As reviewed above, the low-level dependence of Conda on the host operating system's components and build-time conditions, is the primary reason that it is very fast to install (thus making it an attractive tool to software developers who just need to reproduce a bug in a few minutes).
However, these same factors are major caveats in a scientific scenario, where long-term archivability, readability, or usability are important. % alternative to `archivability`?

\subsubsection{Spack}
Spack\citeappendix{gamblin15} is a package manager that is also influenced by Nix (similar to GNU Guix).
But unlike Nix or GNU Guix, it does not aim for full, bitwise reproducibility and can be built without root access in any generic location.
It relies on the host operating system for the C library.

Spack is fully written in Python, where each software package is an instance of a class, which defines how it should be downloaded, configured, built, and installed.
Therefore if the proper version of Python is not present, Spack cannot be used and when incompatibilities arise in future versions of Python (similar to how Python 3 is not compatible with Python 2), software building recipes, or the whole system, have to be upgraded.
Because of such bootstrapping problems (for example how Spack needs Python to build Python and other software), it is generally a good practice to use simpler, lower-level languages/systems for a low-level operation like package management.

In conclusion for all package managers, there are two common issues regarding generic package managers that hinder their usage for high-level scientific projects:

\begin{itemize}
\item {\bf\small Pre-compiled/binary downloads:} Most package managers primarily download the software in a binary (pre-compiled) format.
  This allows users to download it very fast and almost instantaneously be able to run it.
  However, to provide for this, servers need to keep binary files for each build of the software on different operating systems (for example Conda needs to keep binaries for Windows, macOS and GNU/Linux operating systems).
  It is also necessary for them to store binaries for each build, which includes different versions of its dependencies.
  Maintaining such a large binary library is expensive, therefore once the shelf-life of a binary has expired, it will be removed, causing problems for projects that depend on them.

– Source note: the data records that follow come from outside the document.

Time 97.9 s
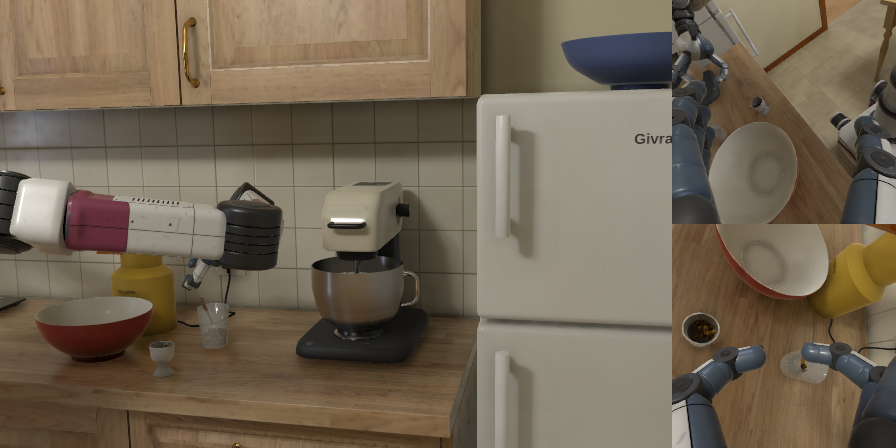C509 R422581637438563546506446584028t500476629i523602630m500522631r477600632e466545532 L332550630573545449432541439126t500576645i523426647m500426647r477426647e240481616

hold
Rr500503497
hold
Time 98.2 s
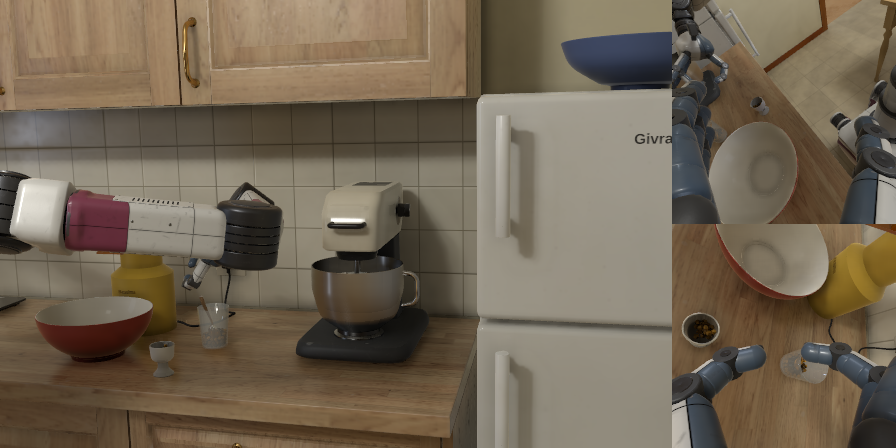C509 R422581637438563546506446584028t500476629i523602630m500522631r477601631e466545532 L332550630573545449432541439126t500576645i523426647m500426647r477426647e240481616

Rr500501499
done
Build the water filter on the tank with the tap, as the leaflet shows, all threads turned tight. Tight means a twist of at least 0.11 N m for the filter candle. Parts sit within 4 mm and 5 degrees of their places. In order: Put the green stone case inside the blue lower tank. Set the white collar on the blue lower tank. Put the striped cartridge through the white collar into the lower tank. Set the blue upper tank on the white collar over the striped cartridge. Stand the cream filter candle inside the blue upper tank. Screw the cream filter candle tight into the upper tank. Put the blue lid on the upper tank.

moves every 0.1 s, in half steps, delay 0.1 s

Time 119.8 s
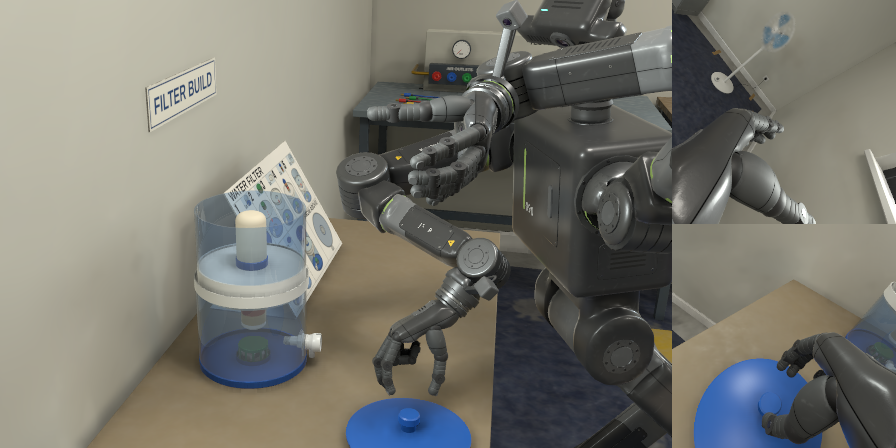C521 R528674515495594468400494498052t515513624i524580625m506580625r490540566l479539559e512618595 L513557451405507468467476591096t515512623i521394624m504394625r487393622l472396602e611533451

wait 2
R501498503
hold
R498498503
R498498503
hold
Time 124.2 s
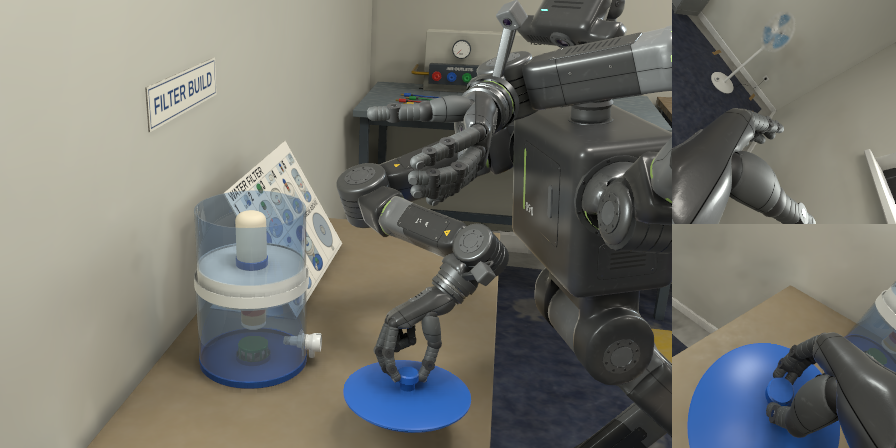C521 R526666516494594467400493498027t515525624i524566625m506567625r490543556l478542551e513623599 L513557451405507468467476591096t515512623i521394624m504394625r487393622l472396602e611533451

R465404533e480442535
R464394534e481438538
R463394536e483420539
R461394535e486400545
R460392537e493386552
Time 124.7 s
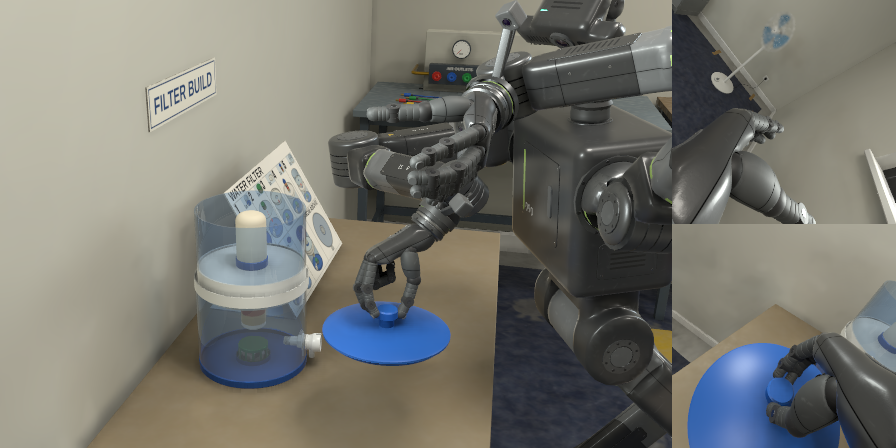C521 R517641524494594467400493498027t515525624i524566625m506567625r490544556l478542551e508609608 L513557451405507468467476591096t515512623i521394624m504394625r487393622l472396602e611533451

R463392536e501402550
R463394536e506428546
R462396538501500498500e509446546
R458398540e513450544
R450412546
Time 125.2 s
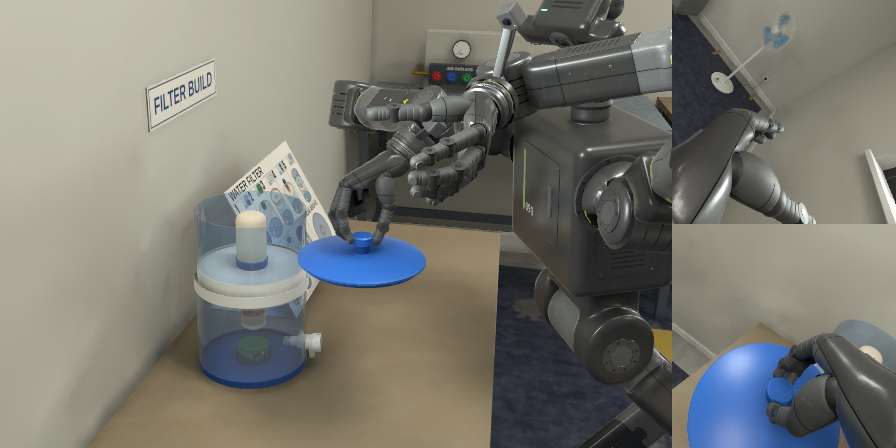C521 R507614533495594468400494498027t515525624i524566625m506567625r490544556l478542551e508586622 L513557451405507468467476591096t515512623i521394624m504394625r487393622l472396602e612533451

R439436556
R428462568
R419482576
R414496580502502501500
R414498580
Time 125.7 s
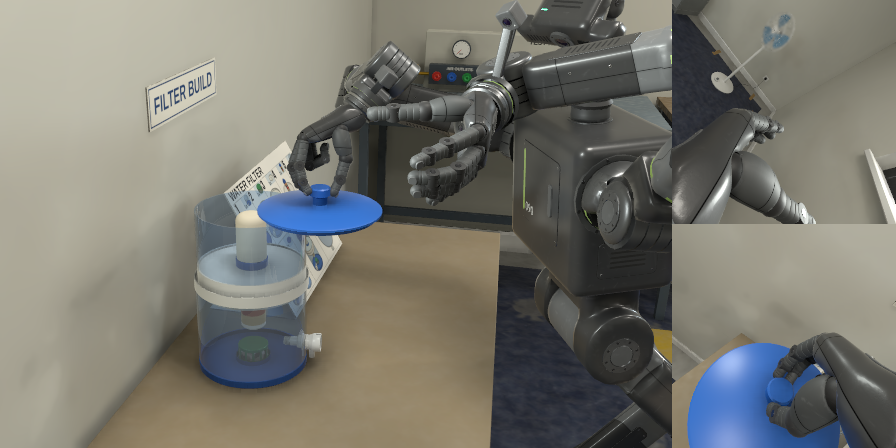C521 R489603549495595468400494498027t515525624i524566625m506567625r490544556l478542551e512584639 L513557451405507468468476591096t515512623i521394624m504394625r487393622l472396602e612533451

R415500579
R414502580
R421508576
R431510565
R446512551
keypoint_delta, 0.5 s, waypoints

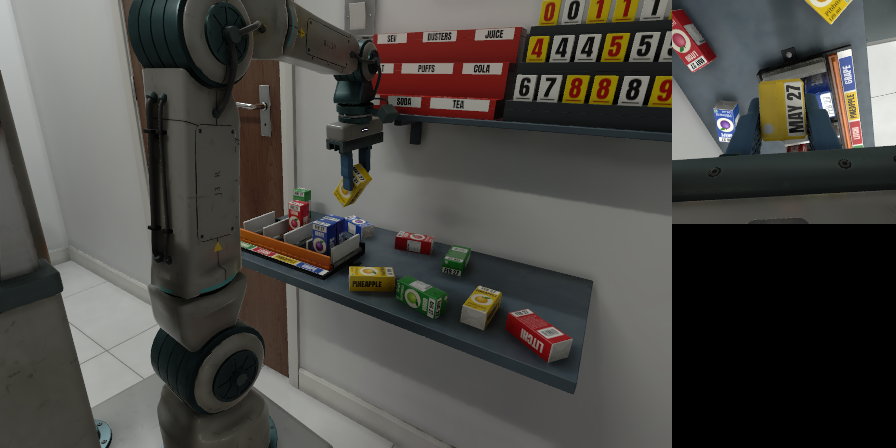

\item {\bf\small Adding high-level software:} Packaging new software is not trivial and needs a good level of knowledge/experience with that package manager.
  For example, each one has its own special syntax/standards/languages, with pre-defined variables that must already be known before someone can package new software for them.
  However, in many research projects, the most high-level analysis software is written by the team that is doing the research, and they are its primary/only users, even when the software is distributed with free licenses on open repositories.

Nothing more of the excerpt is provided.